So wtf am I on about? It’s just about how an image can not be quite what we think it is. That said, I’ve no knowledge other than what I’ve Googled. But there seems to be a bit of an internet industry in generating sad pictures of Detroit. Those pictures, I’m sure, communicate that sense of change and the inevitable unease that has to come as Western societies lose their ability to make stuff. Because does anyone really think a downgraded autoworker can make a first world income from selling Christmas trees to other downgraded autoworkers?

What’s on my mind is these images of Michigan Central Station are being used as illustrations something that its not.

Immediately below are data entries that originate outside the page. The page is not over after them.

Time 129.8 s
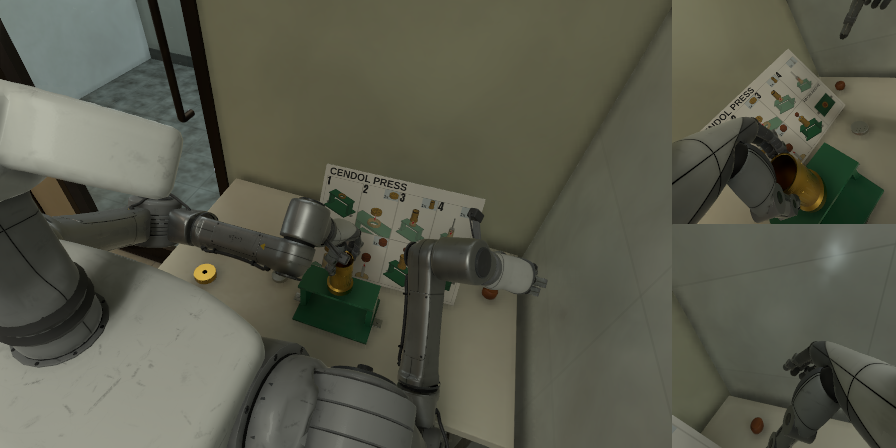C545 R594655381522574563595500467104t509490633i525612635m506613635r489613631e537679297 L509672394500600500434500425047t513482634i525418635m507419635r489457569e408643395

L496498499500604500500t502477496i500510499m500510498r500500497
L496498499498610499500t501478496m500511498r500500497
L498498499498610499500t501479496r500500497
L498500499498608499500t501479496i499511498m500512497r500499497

For example, it does not seem accurate to say

as the station seems to have been the focus of an intention to develop a new ‘epicenter’, but utterly failed to do it – something like Shannon Airport, say.

Going back to the OP, could this happen in Ireland? First ask what the image seems to be saying – that infrastructure-first development doesn’t work. People won’t come to Michigan Central Station just because it’s big, any more than they’ll fly to Shannon because it has a 3,000 metre runway. So the immediate relevance would be things like DAA’s Terminal 2 and the Docklands, IMHO. Just because lots of offices are built doesn’t mean anyone will turn up to occupy them.

That’s not to say that bona fide industries will not leave en masse for cheaper locations. It’s just to say that Michigan Central Station isn’t an image of that process.

What Michigan Central Station illustrates is the meaninglessness of the statement ‘build it and they will come’. How do you make a good slogan out of “Give them a reason to come, and build nothing unless you need it.”?